Let's trace through this. The ExitStack() creates a context manager that can manage other context managers. You call stack.enter_context() to register a new context manager (like open(fname)). The ExitStack tracks all registered context managers and guarantees they're cleaned up in the right order when the with block exits. Even if you register ten context managers in a loop, ExitStack handles them all.
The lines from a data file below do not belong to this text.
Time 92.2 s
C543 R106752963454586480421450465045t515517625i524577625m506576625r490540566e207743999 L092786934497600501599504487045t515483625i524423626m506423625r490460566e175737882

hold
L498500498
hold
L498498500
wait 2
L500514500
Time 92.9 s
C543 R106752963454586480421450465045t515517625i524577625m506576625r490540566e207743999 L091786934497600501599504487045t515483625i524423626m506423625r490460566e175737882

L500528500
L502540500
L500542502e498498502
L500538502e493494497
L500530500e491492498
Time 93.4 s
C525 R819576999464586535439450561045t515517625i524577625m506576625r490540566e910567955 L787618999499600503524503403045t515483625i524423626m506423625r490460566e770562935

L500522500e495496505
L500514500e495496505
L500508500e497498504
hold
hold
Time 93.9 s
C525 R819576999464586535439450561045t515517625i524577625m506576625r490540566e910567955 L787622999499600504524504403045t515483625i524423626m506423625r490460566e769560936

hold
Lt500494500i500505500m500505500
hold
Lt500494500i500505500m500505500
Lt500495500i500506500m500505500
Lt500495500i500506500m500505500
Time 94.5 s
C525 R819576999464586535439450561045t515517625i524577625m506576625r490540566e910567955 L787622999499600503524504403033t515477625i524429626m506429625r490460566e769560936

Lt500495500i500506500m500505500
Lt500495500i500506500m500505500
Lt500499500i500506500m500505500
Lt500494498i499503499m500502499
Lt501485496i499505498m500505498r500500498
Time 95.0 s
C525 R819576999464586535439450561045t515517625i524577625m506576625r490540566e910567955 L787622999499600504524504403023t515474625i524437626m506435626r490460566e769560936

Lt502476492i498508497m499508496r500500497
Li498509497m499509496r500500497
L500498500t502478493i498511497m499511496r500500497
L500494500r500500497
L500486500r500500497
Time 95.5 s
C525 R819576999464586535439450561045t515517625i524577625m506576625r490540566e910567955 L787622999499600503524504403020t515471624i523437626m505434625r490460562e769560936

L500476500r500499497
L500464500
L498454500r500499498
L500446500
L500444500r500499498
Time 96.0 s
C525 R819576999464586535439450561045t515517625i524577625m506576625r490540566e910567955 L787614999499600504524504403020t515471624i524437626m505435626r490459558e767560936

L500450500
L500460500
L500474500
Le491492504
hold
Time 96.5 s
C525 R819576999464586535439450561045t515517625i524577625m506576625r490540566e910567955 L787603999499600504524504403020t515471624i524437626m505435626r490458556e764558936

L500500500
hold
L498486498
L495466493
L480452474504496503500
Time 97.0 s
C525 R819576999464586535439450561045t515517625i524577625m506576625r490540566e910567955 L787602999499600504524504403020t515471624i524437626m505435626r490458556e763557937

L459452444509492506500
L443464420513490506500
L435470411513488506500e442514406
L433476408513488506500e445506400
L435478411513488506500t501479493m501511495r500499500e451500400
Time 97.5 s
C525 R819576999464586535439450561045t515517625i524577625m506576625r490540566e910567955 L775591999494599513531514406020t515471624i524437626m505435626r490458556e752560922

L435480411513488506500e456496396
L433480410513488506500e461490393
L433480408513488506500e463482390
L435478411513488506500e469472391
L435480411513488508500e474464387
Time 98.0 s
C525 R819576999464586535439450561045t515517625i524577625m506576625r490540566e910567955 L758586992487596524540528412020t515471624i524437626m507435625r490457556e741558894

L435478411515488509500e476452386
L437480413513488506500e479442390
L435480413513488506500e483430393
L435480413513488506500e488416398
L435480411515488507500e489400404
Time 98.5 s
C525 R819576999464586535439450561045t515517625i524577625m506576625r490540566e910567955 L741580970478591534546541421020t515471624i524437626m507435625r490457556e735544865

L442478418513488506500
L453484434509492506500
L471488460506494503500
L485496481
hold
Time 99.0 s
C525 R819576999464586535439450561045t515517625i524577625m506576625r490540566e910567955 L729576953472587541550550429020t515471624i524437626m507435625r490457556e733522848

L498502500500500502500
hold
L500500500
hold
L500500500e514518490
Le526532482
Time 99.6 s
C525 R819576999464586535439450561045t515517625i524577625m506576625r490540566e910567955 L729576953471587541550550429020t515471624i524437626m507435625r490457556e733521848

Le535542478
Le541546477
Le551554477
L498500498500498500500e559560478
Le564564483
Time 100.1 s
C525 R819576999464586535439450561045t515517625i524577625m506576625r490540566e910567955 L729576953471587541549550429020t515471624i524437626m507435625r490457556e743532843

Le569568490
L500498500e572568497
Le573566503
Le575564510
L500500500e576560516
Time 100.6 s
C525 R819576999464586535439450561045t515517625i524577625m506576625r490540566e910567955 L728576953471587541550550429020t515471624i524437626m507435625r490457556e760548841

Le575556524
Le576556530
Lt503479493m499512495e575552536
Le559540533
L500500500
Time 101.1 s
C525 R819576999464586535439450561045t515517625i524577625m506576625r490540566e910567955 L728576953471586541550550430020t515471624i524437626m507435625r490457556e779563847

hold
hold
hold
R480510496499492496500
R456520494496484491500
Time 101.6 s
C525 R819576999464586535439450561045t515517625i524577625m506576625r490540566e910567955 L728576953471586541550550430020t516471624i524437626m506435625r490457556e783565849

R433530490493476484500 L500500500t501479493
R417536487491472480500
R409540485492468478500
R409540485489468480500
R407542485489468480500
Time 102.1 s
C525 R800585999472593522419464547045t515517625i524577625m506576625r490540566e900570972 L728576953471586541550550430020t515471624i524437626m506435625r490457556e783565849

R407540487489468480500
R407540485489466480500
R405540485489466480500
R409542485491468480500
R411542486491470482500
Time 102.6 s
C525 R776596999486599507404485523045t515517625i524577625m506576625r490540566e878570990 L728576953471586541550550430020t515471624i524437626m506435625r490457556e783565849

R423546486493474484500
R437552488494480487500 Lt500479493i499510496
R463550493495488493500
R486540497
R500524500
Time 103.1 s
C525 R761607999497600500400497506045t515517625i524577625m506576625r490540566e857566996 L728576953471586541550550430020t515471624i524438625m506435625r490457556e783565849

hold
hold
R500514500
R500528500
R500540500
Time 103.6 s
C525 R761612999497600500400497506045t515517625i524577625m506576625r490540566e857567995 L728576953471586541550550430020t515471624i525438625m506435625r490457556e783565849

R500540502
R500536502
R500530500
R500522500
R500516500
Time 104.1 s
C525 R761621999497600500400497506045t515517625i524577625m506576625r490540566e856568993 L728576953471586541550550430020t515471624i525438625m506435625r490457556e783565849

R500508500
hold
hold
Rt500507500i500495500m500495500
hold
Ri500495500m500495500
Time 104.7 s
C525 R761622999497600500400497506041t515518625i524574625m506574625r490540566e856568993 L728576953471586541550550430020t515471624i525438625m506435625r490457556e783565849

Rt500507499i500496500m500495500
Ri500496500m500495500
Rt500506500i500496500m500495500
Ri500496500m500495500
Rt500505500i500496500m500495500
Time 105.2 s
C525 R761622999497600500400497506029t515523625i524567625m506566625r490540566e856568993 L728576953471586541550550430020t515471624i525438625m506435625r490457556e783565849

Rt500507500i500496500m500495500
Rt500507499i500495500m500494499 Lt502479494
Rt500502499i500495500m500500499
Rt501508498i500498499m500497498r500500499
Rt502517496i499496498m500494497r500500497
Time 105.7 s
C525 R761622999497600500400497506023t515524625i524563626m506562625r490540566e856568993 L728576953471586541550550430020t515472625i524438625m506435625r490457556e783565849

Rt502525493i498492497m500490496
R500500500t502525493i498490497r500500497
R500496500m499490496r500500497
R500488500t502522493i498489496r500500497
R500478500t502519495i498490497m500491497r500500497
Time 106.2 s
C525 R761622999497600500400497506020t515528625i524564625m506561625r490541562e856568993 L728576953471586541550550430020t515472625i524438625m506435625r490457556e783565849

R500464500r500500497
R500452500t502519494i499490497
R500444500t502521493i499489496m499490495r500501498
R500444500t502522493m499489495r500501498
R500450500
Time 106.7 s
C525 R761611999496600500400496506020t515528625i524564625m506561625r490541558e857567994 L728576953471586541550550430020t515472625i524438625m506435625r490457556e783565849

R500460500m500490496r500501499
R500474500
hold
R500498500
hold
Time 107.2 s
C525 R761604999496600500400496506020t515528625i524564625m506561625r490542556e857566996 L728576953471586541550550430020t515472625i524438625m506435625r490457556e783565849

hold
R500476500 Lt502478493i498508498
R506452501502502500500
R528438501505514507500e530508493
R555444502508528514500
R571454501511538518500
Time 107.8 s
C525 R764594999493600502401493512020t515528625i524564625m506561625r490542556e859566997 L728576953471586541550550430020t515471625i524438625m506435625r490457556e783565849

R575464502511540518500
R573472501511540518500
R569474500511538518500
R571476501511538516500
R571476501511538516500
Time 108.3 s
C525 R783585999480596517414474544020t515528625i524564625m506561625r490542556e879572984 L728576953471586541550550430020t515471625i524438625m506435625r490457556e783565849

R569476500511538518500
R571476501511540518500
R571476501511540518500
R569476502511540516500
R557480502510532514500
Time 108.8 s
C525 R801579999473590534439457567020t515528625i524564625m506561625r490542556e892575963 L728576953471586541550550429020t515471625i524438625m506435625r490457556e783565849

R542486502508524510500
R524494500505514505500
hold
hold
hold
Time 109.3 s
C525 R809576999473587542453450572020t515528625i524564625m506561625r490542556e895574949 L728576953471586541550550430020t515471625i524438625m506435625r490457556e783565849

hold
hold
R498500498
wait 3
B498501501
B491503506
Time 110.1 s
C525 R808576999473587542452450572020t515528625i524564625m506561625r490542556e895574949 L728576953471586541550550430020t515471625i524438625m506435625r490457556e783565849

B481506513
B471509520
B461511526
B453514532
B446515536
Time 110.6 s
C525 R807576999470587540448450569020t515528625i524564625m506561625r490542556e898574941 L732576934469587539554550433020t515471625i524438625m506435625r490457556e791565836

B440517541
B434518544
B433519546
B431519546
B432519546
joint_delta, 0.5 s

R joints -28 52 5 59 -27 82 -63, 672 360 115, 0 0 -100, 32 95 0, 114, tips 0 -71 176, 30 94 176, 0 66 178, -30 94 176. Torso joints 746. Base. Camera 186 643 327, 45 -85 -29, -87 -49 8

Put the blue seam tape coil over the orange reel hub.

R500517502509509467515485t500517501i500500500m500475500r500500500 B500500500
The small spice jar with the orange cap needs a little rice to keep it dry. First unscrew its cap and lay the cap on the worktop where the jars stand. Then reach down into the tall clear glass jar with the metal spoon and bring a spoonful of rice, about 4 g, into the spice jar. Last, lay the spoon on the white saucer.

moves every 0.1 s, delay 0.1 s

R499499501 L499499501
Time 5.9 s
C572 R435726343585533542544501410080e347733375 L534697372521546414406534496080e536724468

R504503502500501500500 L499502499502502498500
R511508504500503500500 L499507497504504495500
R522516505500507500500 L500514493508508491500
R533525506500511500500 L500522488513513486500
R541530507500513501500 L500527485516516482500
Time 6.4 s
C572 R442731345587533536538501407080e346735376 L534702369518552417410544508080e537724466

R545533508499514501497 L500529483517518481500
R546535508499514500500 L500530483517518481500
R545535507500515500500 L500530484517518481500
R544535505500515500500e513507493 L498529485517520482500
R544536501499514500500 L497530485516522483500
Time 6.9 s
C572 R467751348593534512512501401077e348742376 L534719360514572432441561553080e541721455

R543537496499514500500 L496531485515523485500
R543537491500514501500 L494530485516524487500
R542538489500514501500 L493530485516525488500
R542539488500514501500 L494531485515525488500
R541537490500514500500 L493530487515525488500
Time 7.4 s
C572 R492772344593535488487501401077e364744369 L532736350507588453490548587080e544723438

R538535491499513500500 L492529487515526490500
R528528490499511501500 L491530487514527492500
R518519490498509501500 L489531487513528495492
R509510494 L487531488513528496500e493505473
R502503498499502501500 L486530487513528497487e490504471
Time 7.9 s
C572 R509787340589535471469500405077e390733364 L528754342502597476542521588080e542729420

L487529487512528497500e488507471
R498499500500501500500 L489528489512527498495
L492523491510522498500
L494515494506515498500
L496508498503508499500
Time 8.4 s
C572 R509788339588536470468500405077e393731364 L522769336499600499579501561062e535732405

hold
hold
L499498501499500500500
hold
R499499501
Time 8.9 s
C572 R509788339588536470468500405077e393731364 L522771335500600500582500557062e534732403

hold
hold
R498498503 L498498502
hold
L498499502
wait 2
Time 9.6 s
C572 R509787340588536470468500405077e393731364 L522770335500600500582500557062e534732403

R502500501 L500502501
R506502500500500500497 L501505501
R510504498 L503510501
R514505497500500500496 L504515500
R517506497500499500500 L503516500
Why is this useful? Because code like this without ExitStack would be a nightmare:

# Don't do this, it's unmaintainable
with open(filenames[0]) as f1:
    with open(filenames[1]) as f2:
        with open(filenames[2]) as f3:
            # ...

ExitStack is powerful because it lets you:

• Dynamically register cleanup functions at runtime
• Manage a variable number of context managers
• Handle complex nested scenarios without nesting nightmares
• Register raw cleanup functions without full context managers

Here's a more advanced example that shows the power:

from contextlib import ExitStack
from contextlib import contextmanager
 
@contextmanager
def verbose_context(name):
    print(f"Entering {name}")
    try:
        yield name
    finally:
        print(f"Exiting {name}")
 
with ExitStack() as stack:
    contexts = [
        stack.enter_context(verbose_context(f"Context {i}"))
        for i in range(3)
    ]
    print(f"Active contexts: {contexts}")

Output:

Entering Context 0
Entering Context 1
Entering Context 2
Active contexts: ['Context 0', 'Context 1', 'Context 2']
Exiting Context 2
Exiting Context 1
Exiting Context 0

Notice the order: contexts exit in reverse order (Context 2, then 1, then 0). This is intentional and important. When you nest context managers, they're cleaned up in reverse order. The most recently acquired resource is released first. This matters when resources depend on each other. If Context 1 needs Context 0 to still be alive, releasing Context 0 first would break Context 1. ExitStack respects this dependency order automatically.

You can also use callback() to register arbitrary cleanup functions, not just full context managers:

from contextlib import ExitStack
 
def cleanup_resource(resource_name):
    print(f"Cleaning up {resource_name}")
 
with ExitStack() as stack:
    stack.callback(cleanup_resource, "resource_a")
    stack.callback(cleanup_resource, "resource_b")
    print("Working...")
 
# Output:
# Working...
# Cleaning up resource_b
# Cleaning up resource_a

Here, you're registering arbitrary cleanup functions. When you exit the with block, the callbacks run in reverse order (resource_b, then resource_a). This is useful when you need cleanup logic that doesn't fit neatly into a context manager. Maybe you're allocating memory with a C library that needs a cleanup function, not a full context manager. stack.callback() handles that.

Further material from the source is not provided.